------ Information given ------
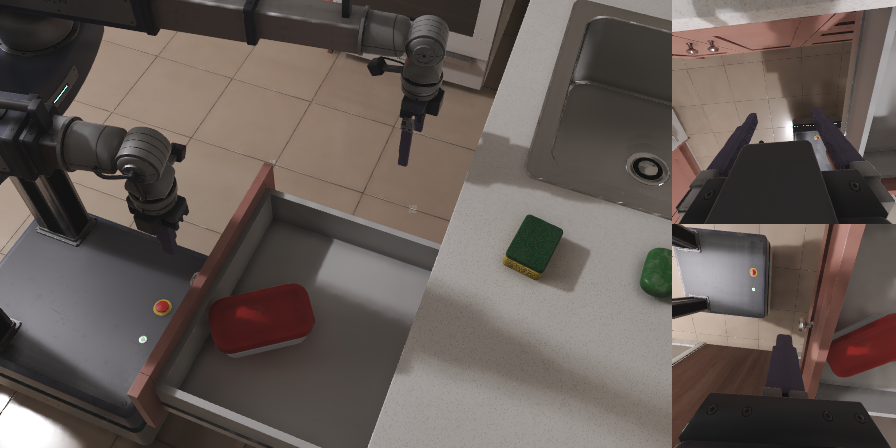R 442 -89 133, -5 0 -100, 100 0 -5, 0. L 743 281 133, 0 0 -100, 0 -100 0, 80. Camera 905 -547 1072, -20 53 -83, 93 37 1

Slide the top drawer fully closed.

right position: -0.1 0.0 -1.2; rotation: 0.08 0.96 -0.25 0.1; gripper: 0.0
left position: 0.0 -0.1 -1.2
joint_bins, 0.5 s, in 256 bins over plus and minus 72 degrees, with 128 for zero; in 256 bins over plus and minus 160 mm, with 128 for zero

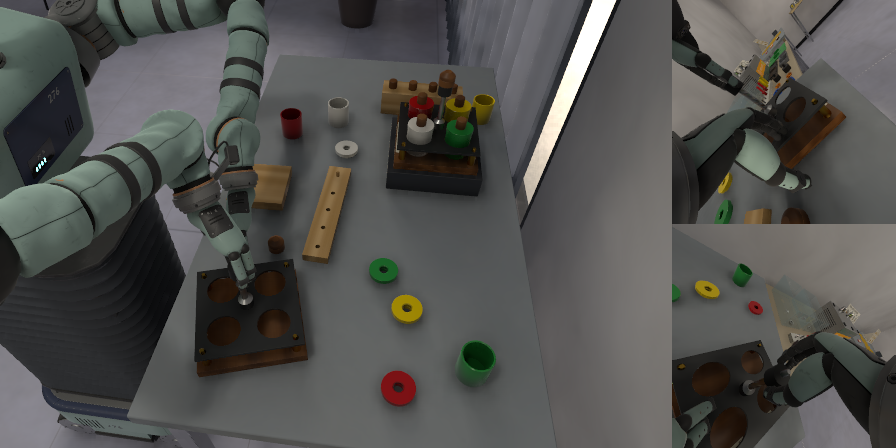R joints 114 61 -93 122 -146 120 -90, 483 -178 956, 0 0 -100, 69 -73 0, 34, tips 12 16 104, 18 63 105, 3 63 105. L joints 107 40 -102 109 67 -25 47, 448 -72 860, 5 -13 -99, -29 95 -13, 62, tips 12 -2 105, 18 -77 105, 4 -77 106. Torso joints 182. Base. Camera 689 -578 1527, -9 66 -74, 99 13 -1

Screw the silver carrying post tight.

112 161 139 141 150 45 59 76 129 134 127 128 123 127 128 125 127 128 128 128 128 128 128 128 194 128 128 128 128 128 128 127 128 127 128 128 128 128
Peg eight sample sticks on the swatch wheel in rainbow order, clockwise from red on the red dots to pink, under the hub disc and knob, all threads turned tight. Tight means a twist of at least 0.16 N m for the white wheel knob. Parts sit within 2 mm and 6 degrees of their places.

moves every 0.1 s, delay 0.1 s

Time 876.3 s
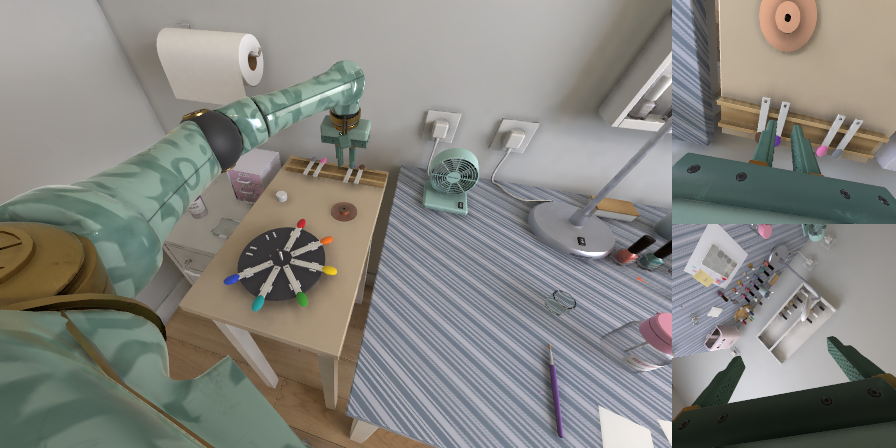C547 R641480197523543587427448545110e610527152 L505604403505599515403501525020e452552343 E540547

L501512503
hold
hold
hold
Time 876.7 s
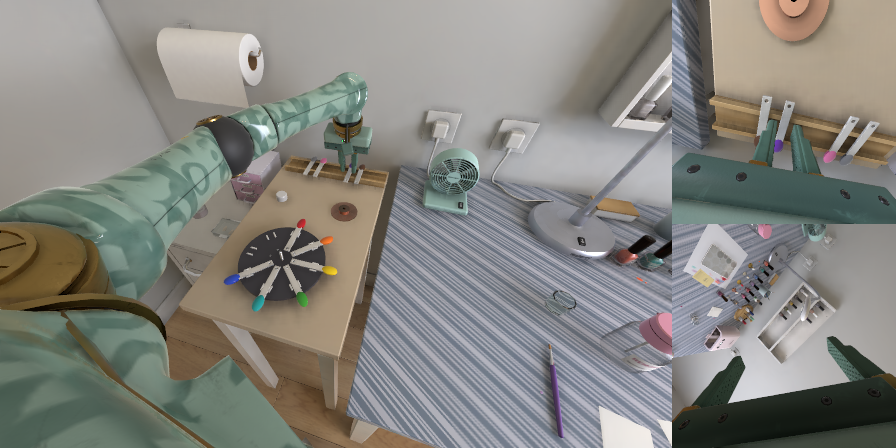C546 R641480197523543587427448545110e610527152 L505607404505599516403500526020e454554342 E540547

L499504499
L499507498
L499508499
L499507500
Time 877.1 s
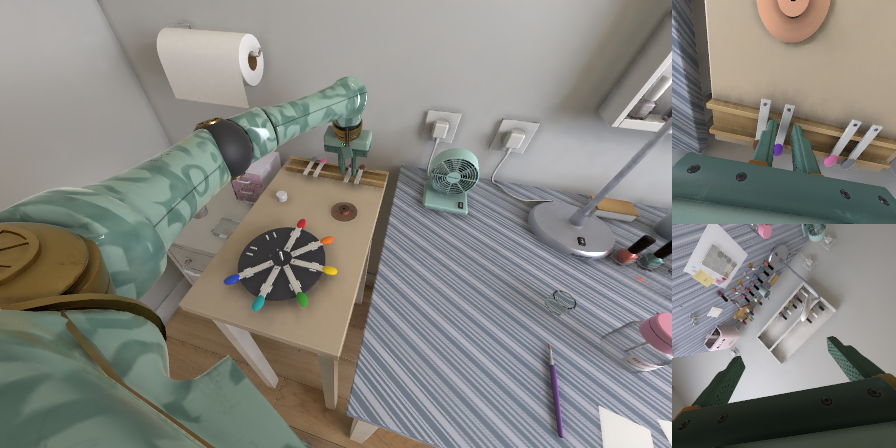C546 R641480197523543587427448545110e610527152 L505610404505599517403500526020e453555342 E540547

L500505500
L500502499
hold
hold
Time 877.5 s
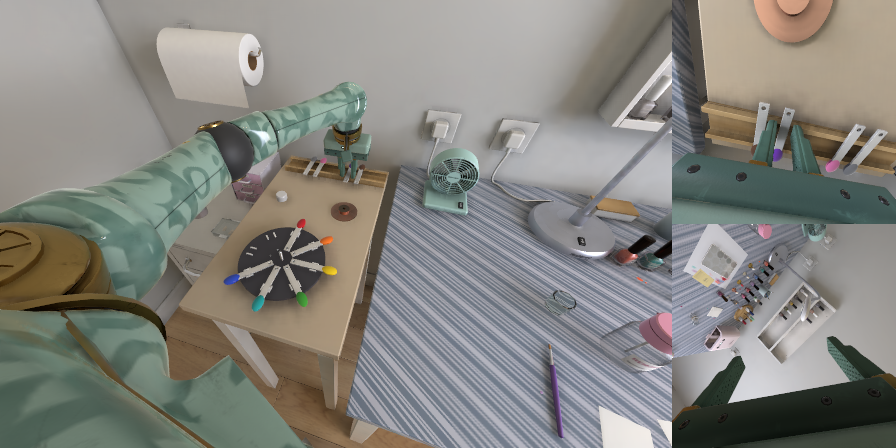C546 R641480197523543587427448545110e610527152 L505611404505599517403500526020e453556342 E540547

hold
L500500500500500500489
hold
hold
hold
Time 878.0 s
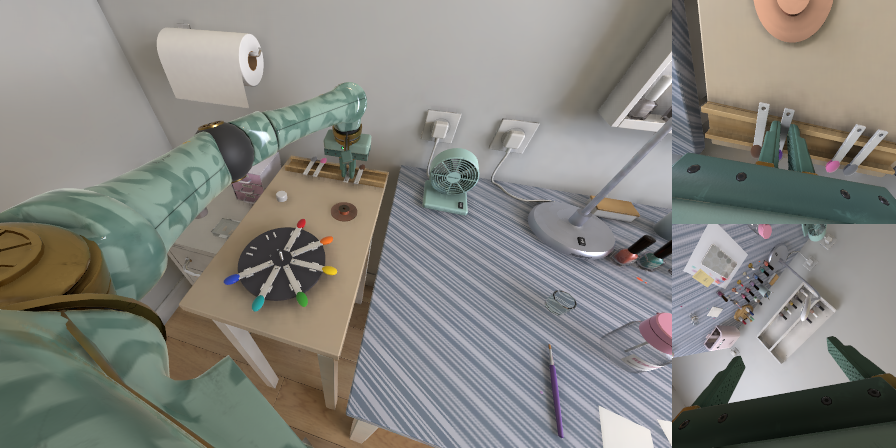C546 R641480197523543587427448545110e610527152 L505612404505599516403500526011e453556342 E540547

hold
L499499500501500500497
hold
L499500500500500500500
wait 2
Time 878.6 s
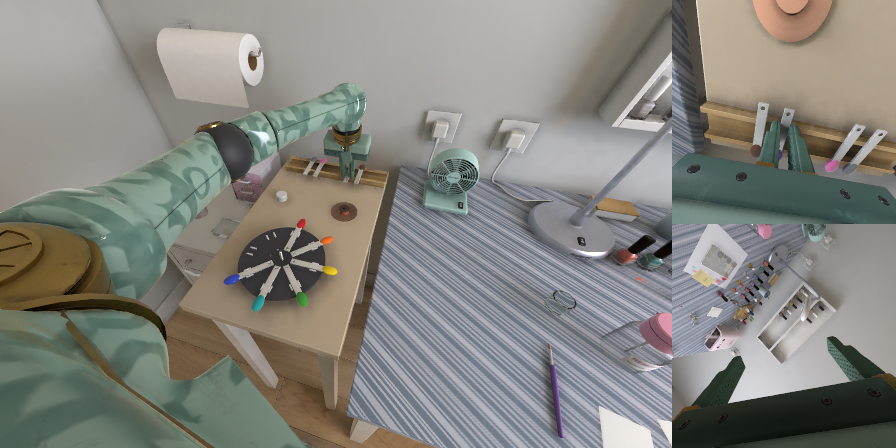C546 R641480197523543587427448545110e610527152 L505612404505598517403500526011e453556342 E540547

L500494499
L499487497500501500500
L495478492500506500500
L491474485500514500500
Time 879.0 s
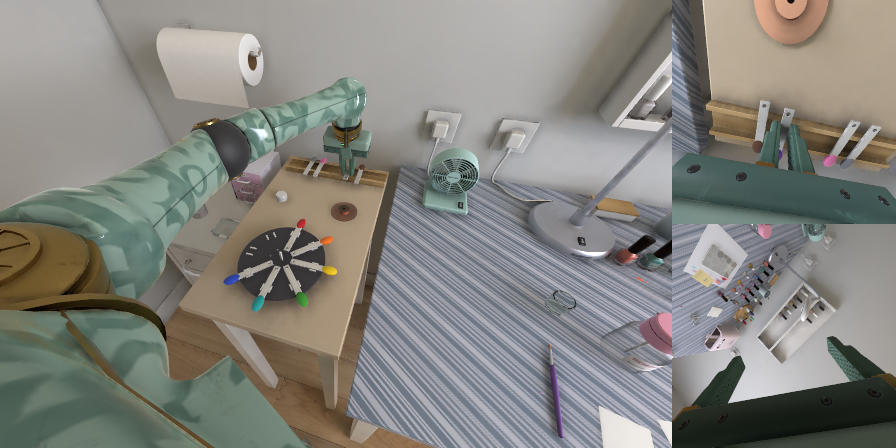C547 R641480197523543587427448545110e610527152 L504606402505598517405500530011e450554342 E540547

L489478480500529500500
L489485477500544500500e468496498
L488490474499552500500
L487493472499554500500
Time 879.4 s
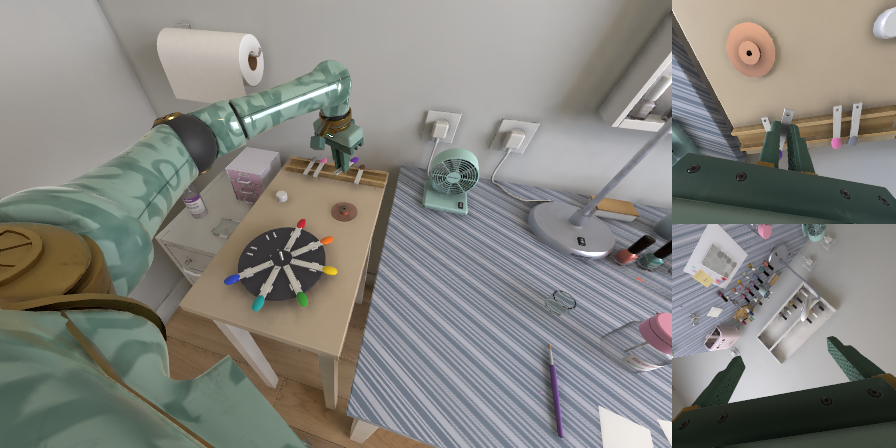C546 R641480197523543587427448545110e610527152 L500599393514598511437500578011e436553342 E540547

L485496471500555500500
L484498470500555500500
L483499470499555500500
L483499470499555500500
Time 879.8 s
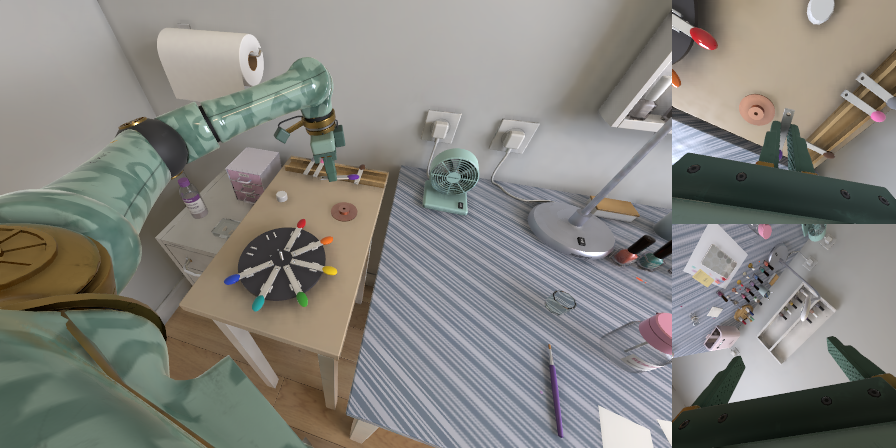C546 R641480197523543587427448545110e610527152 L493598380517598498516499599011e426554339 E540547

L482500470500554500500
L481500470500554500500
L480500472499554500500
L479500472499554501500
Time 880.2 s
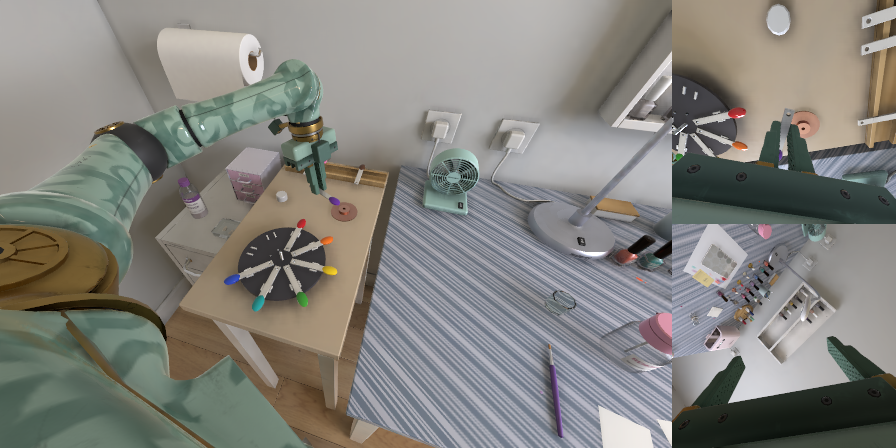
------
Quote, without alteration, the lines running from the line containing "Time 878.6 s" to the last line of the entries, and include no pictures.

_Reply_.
Time 878.6 s
C546 R641480197523543587427448545110e610527152 L505612404505598517403500526011e453556342 E540547

L500494499
L499487497500501500500
L495478492500506500500
L491474485500514500500
Time 879.0 s
C547 R641480197523543587427448545110e610527152 L504606402505598517405500530011e450554342 E540547

L489478480500529500500
L489485477500544500500e468496498
L488490474499552500500
L487493472499554500500
Time 879.4 s
C546 R641480197523543587427448545110e610527152 L500599393514598511437500578011e436553342 E540547

L485496471500555500500
L484498470500555500500
L483499470499555500500
L483499470499555500500
Time 879.8 s
C546 R641480197523543587427448545110e610527152 L493598380517598498516499599011e426554339 E540547

L482500470500554500500
L481500470500554500500
L480500472499554500500
L479500472499554501500
Time 880.2 s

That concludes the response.